Want to know a great secret for success in prayer and discernment? It’s something that we’re often lacking in modern times, thanks to mobile devices, technology in general, as well as our interior hunger and misguided attempts to be filled. You might have figured out that what I’m referring to is silence.
Silence, or stillness, absence of noise, is a tenet in most religions for their prayer or meditation. Pope Emeritus Benedict XVI said in a series on Christian prayer, “…I would like to speak of the importance of silence in our relationship with God. In Christ’s own life and prayer, and especially in his experience of the Cross, we see a constant interplay of word and silence.” We can see this in Christ’s own example. He who lived all but three of his thirty-three years in silence—these years are spent in ordinary life and work, unknown to the world. Mary, too, is our model—she was silent in her Fiat in the face of the world, she who kept all things and pondered them in her heart. Silence is something significant, something to strive after.
There are several ways to incorporate silence into our lives. In prayer, silence allows us space to hear God speak to us. Obviously most of us won’t actually hear audible words from the heavens, but rather in inspirations the Holy Spirit gives us in times of prayer. St. Dorotheus said, “Be on guard against many words, for these extinguish completely the holy and most reasonable thoughts as well as the inspirations coming from heaven.” For example, if you always talk and don’t allow your friend to speak, then you won’t get to know your friend at all. How much more our Friend! “To hear God’s Word requires the cultivation of outward and inward silence, so that his voice can resound within our hearts and shape our lives,” said Benedict XVI. If we allow Him to speak in the silence, He will reveal His plan for our lives, including that of our vocation.
Silence inside of prayer is one thing, but how can we cultivate this outward and inward silence Benedict XVI referred to? We can be diligent and guard silence. Of course we don’t all need to be Desert Fathers and run off to a cave in the wilderness. Most of us need to refine this silence in the midst of our busy work days, inside our homes, both of which can be quite lacking in silence.

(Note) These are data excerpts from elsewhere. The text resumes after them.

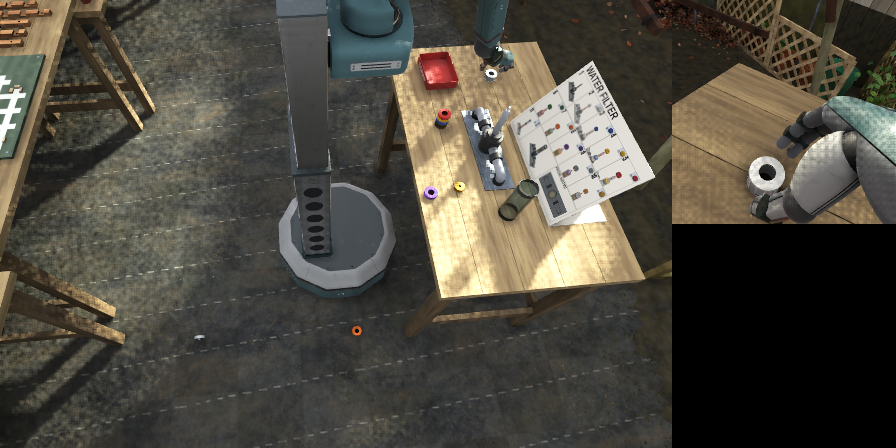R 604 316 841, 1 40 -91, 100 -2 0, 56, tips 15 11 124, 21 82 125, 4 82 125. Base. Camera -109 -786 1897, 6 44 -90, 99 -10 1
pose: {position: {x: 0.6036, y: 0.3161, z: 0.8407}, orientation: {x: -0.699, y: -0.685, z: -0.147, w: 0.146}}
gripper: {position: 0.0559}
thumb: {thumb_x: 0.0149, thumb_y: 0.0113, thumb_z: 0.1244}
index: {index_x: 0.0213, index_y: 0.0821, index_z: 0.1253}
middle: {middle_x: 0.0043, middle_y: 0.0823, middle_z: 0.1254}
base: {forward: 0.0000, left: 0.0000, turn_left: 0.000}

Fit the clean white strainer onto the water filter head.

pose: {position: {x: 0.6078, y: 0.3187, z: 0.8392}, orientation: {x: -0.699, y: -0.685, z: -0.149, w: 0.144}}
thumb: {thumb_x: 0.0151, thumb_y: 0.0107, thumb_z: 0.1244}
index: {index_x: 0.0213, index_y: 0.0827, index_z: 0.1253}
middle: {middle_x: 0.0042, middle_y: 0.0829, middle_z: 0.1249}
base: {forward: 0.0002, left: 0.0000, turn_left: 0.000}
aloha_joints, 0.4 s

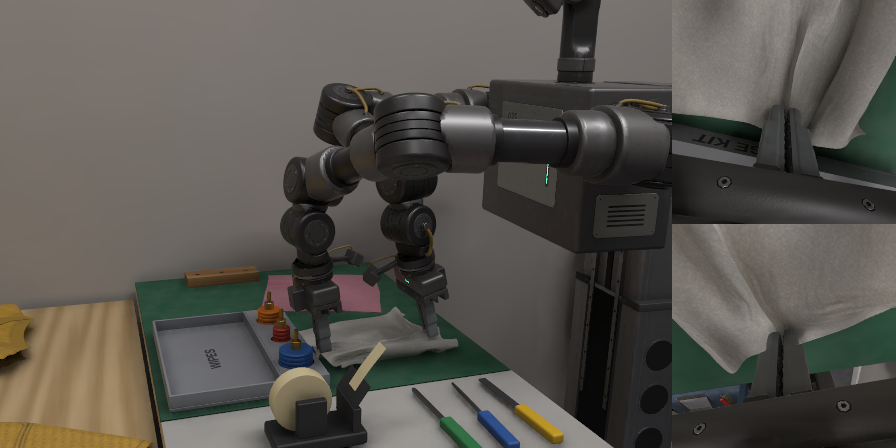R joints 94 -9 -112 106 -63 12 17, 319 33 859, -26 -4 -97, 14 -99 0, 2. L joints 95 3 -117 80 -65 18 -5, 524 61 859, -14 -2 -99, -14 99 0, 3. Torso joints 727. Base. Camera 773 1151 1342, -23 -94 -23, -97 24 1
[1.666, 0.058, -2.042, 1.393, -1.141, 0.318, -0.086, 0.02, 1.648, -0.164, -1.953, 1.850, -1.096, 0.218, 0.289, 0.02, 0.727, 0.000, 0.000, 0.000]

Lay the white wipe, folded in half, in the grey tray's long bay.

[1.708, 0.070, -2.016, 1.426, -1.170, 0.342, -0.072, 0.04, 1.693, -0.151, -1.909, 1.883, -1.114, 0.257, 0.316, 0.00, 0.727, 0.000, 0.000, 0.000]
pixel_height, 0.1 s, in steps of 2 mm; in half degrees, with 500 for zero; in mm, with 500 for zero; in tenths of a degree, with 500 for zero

Outwardly, we can take steps towards greater amounts of silence in our day. Perhaps we can turn off the TV more often. Is it on in the background making noise and we don’t even realize it? Do we watch too many hours in the day? Turn it off for a while. What about the radio? Is it always on with either talk or music? Do you always have it on in the car? Try switching it off sometimes. Allow this silence, even if it’s not comfortable at first—maybe increase the time each time. We can also practice silence in other ways besides sound. One thing I am guilty of is reading on my iPhone as I’m going to bed. This, like the rest, isn’t necessarily bad but one good practice is to guard silence at night to pray, examine our consciences and be with God mentally as we prepare for sleep at night. Reading and other visual tasks or interruptions are not silence. Take note of your day and how often your senses are put to work. Some of these are unavoidable—like billboards on the highway as you drive, calling your attention. Nevertheless, many of them we are in control of and can begin to limit in order to add a few more minutes of silence in our day so as to allow a little more space for God to speak to us. This exterior practice of silence lends itself to interior silence. Psalm 46:10 says “Be still and know that I am God.” How often do we do this? If we are always ‘plugged in’, always listening to someone else’s voice, we aren’t allowing ourselves to be still in God’s presence.
The practice of silence has another benefit in that it lends itself to the development of virtue. Take, for instance, the four cardinal virtues: prudence, justice, fortitude and temperance. For prudence, “the virtue that disposes practical reason to discern our true good in every circumstance and to choose the right means of achieving it,” silence allows us time to seek God’s counsel in our decisions. Exteriorly, it keeps us from speaking too much. Jesus told us that we will be judged for every idle word. If we pause in silence to see if what we say or do is necessary, we will probably make more prudent choices. Justice, “the moral virtue that consists in the constant and firm will to give their due to God and neighbor”, is another one that would increase through proper use of silence. On one hand, it is necessary to speak up in the face of injustice or when charity demands it. However, some of the greatest faults against justice: gossip, back-biting, calumny, slander can all be avoided by discreet silence. How many verses in the Bible, how many saints have warned us about our tongue destroying our neighbor!
Fortitude “is the moral virtue that ensures firmness in difficulties and constancy in the pursuit of the good”. When we are silent about our neighbors’ faults that affront us, when we suffer attacks and misunderstandings and bear it in silence for Christ, we practice fortitude. The “moral virtue that moderates the attraction of pleasures and provides balance in the use of created goods”, temperance, also relates to silence. St. Francis de Sales said, “…silence…does not refer so much to a literal use of few words, as to not using many useless words.” He goes on to warn about extremes—not being excessively stiff or reserved nor incessantly chattering and babbling on frivolously.
St. Josemaría Escrivá wrote, “Silence is the door-keeper of the interior life.” It helps us pray better and be more in touch with God and what He wants to tell us. It seems that it also can be, when applied correctly, the key to greater virtue in our exterior life.